Her fake ID was good enough to fool even the police, but they hadn’t asked for proof of her identity.
They’d just questioned her because she’d been in the jewelry store the day before.
“Didn’t you get enough information yesterday?” she muttered, striding over to the window overlooking the street. In the months she’d lived in the apartment she’d made a point of familiarizing herself with the cars that belonged in the neighborhood. Standing to the side she scanned the parked cars on either side of the foggy street below.
No unfamiliar vehicles. No police car. Parking was at a premium in this district of San Francisco.

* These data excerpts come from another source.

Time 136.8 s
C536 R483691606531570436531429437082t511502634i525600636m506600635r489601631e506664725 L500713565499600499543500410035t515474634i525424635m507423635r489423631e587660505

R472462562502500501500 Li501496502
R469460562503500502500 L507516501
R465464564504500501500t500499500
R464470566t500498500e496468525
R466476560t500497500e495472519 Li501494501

Yesterday the police car had double-parked. So, no car. That she could see. Someone on foot then?
That perked her up. “Girl Scout cookies?”
She’d made no friends, no casual acquaintances, no personal attachments in the last eleven months.
She’d purposely not developed relationships with her neighbors beyond saying hi when she went to and fro. But she’d bought cookies from the little girls in their green uniforms at the grocery store yesterday, and knew there were three little Scouts living several houses away.
She’d been so damned stressed after the police had left last night that she’d eaten the entire box of cookies before she’d even started dinner.
More chocolate would be good right now. She’d been bent over her worktable for hours. Cookies with her tea sounded terrific on this chilly afternoon.
She liked the Bay Area. It, and her new life, were vastly different from her jet-setting life before. Now everything was changed. For one thing, she’d never stayed in one place for longer than a few weeks.
Even when she’d been a child she’d had a tutor because the family traveled so extensively.
It had been a nomadic kind of existence, and she’d only realized just how odd it was once she was no longer doing it.